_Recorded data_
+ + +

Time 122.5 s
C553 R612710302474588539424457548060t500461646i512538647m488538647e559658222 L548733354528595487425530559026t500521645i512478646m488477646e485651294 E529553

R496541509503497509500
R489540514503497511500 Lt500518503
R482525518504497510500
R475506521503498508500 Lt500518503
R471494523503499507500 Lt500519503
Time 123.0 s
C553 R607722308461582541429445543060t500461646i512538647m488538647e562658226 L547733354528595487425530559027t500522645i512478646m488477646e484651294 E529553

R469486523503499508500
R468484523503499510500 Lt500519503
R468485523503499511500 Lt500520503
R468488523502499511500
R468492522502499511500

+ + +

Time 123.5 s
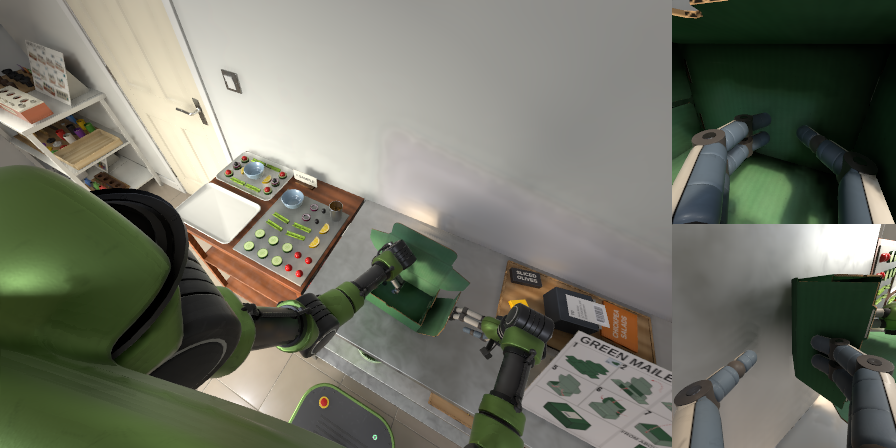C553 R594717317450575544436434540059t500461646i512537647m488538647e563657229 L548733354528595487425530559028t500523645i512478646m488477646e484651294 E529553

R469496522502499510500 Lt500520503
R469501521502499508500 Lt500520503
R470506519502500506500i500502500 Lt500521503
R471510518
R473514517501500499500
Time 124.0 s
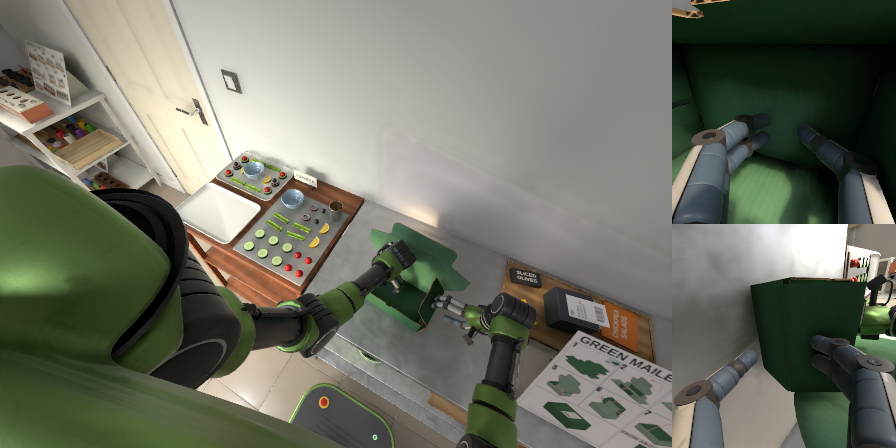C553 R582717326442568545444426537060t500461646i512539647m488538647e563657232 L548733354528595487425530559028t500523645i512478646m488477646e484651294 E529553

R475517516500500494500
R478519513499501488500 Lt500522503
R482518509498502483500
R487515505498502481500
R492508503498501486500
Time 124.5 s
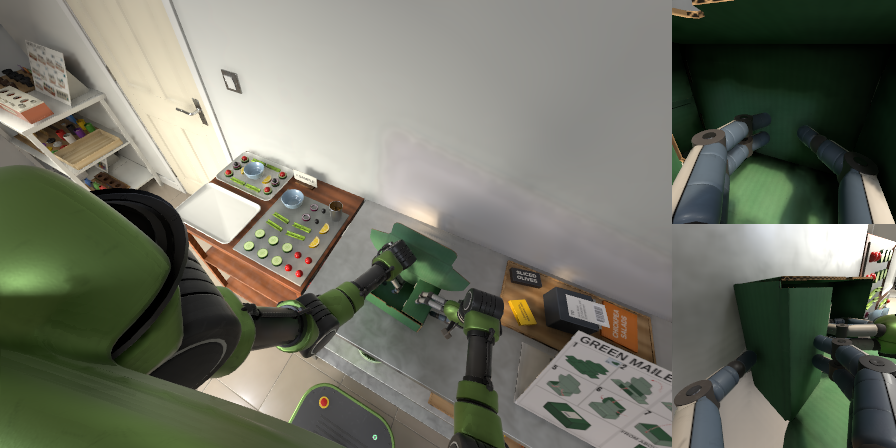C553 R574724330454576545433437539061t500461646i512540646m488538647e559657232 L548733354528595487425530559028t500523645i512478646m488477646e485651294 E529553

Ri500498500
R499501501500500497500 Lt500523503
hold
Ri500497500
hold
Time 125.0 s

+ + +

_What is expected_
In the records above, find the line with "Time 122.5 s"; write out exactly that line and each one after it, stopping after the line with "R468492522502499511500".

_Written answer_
Time 122.5 s
C553 R612710302474588539424457548060t500461646i512538647m488538647e559658222 L548733354528595487425530559026t500521645i512478646m488477646e485651294 E529553

R496541509503497509500
R489540514503497511500 Lt500518503
R482525518504497510500
R475506521503498508500 Lt500518503
R471494523503499507500 Lt500519503
Time 123.0 s
C553 R607722308461582541429445543060t500461646i512538647m488538647e562658226 L547733354528595487425530559027t500522645i512478646m488477646e484651294 E529553

R469486523503499508500
R468484523503499510500 Lt500519503
R468485523503499511500 Lt500520503
R468488523502499511500
R468492522502499511500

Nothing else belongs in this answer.